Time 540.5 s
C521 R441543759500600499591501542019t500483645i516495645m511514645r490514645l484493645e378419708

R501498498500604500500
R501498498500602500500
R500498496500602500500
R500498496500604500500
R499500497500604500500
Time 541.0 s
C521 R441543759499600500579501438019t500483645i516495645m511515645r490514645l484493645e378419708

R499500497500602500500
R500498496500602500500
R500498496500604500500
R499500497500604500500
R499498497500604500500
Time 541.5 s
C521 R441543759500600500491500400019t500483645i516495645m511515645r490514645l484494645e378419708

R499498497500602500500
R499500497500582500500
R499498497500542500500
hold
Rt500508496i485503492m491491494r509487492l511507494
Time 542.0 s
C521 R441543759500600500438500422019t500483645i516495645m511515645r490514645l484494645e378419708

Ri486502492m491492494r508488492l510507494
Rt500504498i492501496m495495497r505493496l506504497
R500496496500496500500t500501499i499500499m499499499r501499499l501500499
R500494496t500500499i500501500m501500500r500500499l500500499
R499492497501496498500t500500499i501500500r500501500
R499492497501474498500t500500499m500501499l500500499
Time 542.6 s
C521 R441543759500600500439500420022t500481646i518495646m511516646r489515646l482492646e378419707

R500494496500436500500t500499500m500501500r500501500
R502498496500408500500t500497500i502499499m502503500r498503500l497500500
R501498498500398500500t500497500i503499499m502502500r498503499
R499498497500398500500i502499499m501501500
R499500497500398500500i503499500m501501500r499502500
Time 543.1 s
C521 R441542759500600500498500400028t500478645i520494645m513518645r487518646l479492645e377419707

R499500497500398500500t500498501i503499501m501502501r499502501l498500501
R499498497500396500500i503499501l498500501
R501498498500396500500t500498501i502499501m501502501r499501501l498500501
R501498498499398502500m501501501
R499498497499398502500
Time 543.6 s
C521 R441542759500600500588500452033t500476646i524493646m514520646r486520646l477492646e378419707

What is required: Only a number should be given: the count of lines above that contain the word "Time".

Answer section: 7